With so many people still hurting in the bad economy, it’s important not to be pretentious when throwing an office party or in providing gifts to clients. The efforts of employees should be acknowledged, and camaraderie built through a office holiday party, but wouldn’t it be more productive to do this throughout the year, and not just in December?

Roger Saunders
Guest
10 years 4 months ago

Max has the right handle on this topic. Business is simple:

1. Show up on time
2. Do what you say you’ll do
3. Finish what you start
4. Say ‘Please and Thank You’

The holidays provide organizations with a an occasion for all associates to bond, reinforce shared beliefs and trust in each other, and let each other know their genuine appreciation and trust in each other.

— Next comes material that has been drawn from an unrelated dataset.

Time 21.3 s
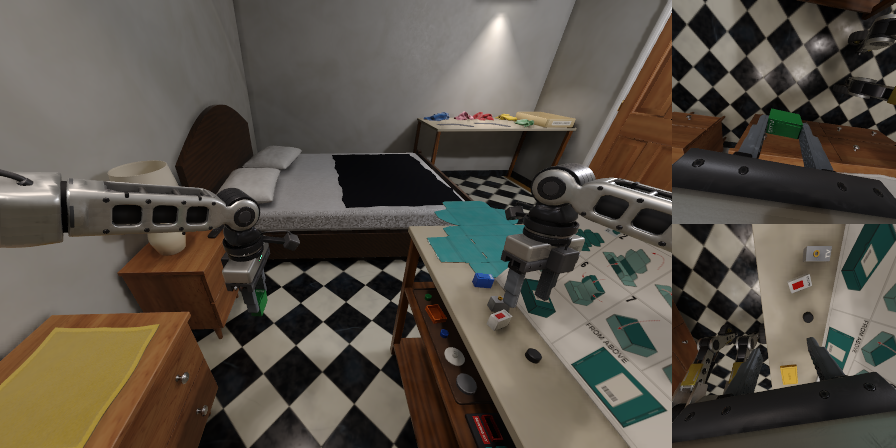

Those are practices that should be plainly evident throughout the year. Sometimes it takes a holiday event, not necessarily in an extravagant manner, to give everyone an opportunity to reconnect with some very basic principles that tie us together.

There is a Dickens’ “Fezziwig” character in every organization. Bring them out, as they bring out the joy for just about everyone.

Ron Margulis
Guest
10 years 4 months ago

Being more or less a one-man shop, I’ve taken to throwing a party for my friends in the media. They are the ones I work with day-in and day-out to get my client’s messages to their audiences. As for holiday gifts to clients, I used to send them, but last year sent a contribution in their names to Food For All (http://www.foodforall.org), and will do the same thing this year.

David Zahn
Guest
10 years 4 months ago

I agree that the holidays are not the exclusive time to show appreciation to clients, colleagues, or suppliers. However, it has become the time when thoughts turn to gift-giving and parties and it formed a very interesting “give and take” when the article first appeared from readers/subscribers intent on voicing their perspectives on the appropriateness, targets, and size of parties, gifts, and the intention of the effort.

Thanks for sharing your insights and point of view about the topic. Always engaging to listen and learn from those on retailwire.com. Have a happy holiday!

Christopher P. Ramey
Guest
10 years 4 months ago

Lest we not forget that we have much for which we should be grateful. The holidays are a time to demonstrate that gratitude. Having an annual holiday event shows compassion for employees, provides hope for the future and creates a team building event.

I’m not a fan of overblown parties; they died years ago. However, companies should demonstrate their wherewithal by continuing with their holiday party tradition.